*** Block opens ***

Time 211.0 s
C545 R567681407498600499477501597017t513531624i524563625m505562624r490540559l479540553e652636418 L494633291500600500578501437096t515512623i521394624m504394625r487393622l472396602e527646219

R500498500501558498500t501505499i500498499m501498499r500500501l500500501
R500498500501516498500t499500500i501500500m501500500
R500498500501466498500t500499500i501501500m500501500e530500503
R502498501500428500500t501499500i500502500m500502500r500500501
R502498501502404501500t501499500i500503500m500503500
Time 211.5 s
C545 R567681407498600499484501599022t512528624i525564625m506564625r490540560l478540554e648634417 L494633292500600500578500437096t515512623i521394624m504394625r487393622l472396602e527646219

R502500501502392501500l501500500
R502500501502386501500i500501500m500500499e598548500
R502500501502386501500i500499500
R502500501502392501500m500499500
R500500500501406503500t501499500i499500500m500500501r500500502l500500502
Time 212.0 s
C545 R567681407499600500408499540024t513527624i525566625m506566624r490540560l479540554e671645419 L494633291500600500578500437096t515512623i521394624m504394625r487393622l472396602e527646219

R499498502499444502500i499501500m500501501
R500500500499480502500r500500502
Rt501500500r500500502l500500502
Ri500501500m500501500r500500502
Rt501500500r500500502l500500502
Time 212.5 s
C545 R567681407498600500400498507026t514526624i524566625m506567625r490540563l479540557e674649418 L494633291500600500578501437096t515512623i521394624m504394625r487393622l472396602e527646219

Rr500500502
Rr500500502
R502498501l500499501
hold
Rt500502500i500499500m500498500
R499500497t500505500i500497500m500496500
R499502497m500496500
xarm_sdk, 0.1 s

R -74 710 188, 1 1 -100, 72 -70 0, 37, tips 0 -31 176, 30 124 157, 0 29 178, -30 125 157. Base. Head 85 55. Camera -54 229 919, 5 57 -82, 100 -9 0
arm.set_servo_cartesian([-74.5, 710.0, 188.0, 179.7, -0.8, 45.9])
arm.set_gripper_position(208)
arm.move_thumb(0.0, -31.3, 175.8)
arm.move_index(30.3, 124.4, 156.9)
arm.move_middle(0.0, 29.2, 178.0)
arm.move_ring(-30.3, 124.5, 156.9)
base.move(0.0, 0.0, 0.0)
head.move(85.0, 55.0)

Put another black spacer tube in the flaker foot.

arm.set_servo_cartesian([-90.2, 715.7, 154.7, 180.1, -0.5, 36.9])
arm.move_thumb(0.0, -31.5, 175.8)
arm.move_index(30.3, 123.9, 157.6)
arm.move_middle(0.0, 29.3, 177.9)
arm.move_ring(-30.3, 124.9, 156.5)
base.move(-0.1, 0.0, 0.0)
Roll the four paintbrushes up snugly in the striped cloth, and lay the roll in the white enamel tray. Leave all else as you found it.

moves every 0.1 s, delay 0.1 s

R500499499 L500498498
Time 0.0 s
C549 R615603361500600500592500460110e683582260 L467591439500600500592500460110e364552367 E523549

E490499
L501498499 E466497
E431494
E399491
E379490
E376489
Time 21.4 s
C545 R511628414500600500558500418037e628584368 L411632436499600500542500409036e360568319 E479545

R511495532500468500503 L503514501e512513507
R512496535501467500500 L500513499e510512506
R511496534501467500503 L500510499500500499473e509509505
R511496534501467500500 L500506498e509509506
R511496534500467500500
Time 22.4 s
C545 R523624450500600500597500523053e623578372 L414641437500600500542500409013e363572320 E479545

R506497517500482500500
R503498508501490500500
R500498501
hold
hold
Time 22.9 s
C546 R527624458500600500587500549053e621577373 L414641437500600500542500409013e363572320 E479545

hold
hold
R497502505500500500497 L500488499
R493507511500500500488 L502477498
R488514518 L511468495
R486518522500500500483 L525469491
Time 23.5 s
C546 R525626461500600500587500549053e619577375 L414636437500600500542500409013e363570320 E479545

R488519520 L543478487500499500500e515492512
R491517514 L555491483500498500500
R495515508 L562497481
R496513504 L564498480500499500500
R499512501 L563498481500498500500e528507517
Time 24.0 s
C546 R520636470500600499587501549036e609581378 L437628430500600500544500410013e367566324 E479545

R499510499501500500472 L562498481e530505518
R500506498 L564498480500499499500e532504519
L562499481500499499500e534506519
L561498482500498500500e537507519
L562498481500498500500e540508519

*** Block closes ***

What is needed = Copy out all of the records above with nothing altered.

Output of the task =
Time 211.0 s
C545 R567681407498600499477501597017t513531624i524563625m505562624r490540559l479540553e652636418 L494633291500600500578501437096t515512623i521394624m504394625r487393622l472396602e527646219

R500498500501558498500t501505499i500498499m501498499r500500501l500500501
R500498500501516498500t499500500i501500500m501500500
R500498500501466498500t500499500i501501500m500501500e530500503
R502498501500428500500t501499500i500502500m500502500r500500501
R502498501502404501500t501499500i500503500m500503500
Time 211.5 s
C545 R567681407498600499484501599022t512528624i525564625m506564625r490540560l478540554e648634417 L494633292500600500578500437096t515512623i521394624m504394625r487393622l472396602e527646219

R502500501502392501500l501500500
R502500501502386501500i500501500m500500499e598548500
R502500501502386501500i500499500
R502500501502392501500m500499500
R500500500501406503500t501499500i499500500m500500501r500500502l500500502
Time 212.0 s
C545 R567681407499600500408499540024t513527624i525566625m506566624r490540560l479540554e671645419 L494633291500600500578500437096t515512623i521394624m504394625r487393622l472396602e527646219

R499498502499444502500i499501500m500501501
R500500500499480502500r500500502
Rt501500500r500500502l500500502
Ri500501500m500501500r500500502
Rt501500500r500500502l500500502
Time 212.5 s
C545 R567681407498600500400498507026t514526624i524566625m506567625r490540563l479540557e674649418 L494633291500600500578501437096t515512623i521394624m504394625r487393622l472396602e527646219

Rr500500502
Rr500500502
R502498501l500499501
hold
Rt500502500i500499500m500498500
R499500497t500505500i500497500m500496500
R499502497m500496500
xarm_sdk, 0.1 s

R -74 710 188, 1 1 -100, 72 -70 0, 37, tips 0 -31 176, 30 124 157, 0 29 178, -30 125 157. Base. Head 85 55. Camera -54 229 919, 5 57 -82, 100 -9 0
arm.set_servo_cartesian([-74.5, 710.0, 188.0, 179.7, -0.8, 45.9])
arm.set_gripper_position(208)
arm.move_thumb(0.0, -31.3, 175.8)
arm.move_index(30.3, 124.4, 156.9)
arm.move_middle(0.0, 29.2, 178.0)
arm.move_ring(-30.3, 124.5, 156.9)
base.move(0.0, 0.0, 0.0)
head.move(85.0, 55.0)

Put another black spacer tube in the flaker foot.

arm.set_servo_cartesian([-90.2, 715.7, 154.7, 180.1, -0.5, 36.9])
arm.move_thumb(0.0, -31.5, 175.8)
arm.move_index(30.3, 123.9, 157.6)
arm.move_middle(0.0, 29.3, 177.9)
arm.move_ring(-30.3, 124.9, 156.5)
base.move(-0.1, 0.0, 0.0)
Roll the four paintbrushes up snugly in the striped cloth, and lay the roll in the white enamel tray. Leave all else as you found it.

moves every 0.1 s, delay 0.1 s

R500499499 L500498498
Time 0.0 s
C549 R615603361500600500592500460110e683582260 L467591439500600500592500460110e364552367 E523549

E490499
L501498499 E466497
E431494
E399491
E379490
E376489
Time 21.4 s
C545 R511628414500600500558500418037e628584368 L411632436499600500542500409036e360568319 E479545

R511495532500468500503 L503514501e512513507
R512496535501467500500 L500513499e510512506
R511496534501467500503 L500510499500500499473e509509505
R511496534501467500500 L500506498e509509506
R511496534500467500500
Time 22.4 s
C545 R523624450500600500597500523053e623578372 L414641437500600500542500409013e363572320 E479545

R506497517500482500500
R503498508501490500500
R500498501
hold
hold
Time 22.9 s
C546 R527624458500600500587500549053e621577373 L414641437500600500542500409013e363572320 E479545

hold
hold
R497502505500500500497 L500488499
R493507511500500500488 L502477498
R488514518 L511468495
R486518522500500500483 L525469491
Time 23.5 s
C546 R525626461500600500587500549053e619577375 L414636437500600500542500409013e363570320 E479545

R488519520 L543478487500499500500e515492512
R491517514 L555491483500498500500
R495515508 L562497481
R496513504 L564498480500499500500
R499512501 L563498481500498500500e528507517
Time 24.0 s
C546 R520636470500600499587501549036e609581378 L437628430500600500544500410013e367566324 E479545

R499510499501500500472 L562498481e530505518
R500506498 L564498480500499499500e532504519
L562499481500499499500e534506519
L561498482500498500500e537507519
L562498481500498500500e540508519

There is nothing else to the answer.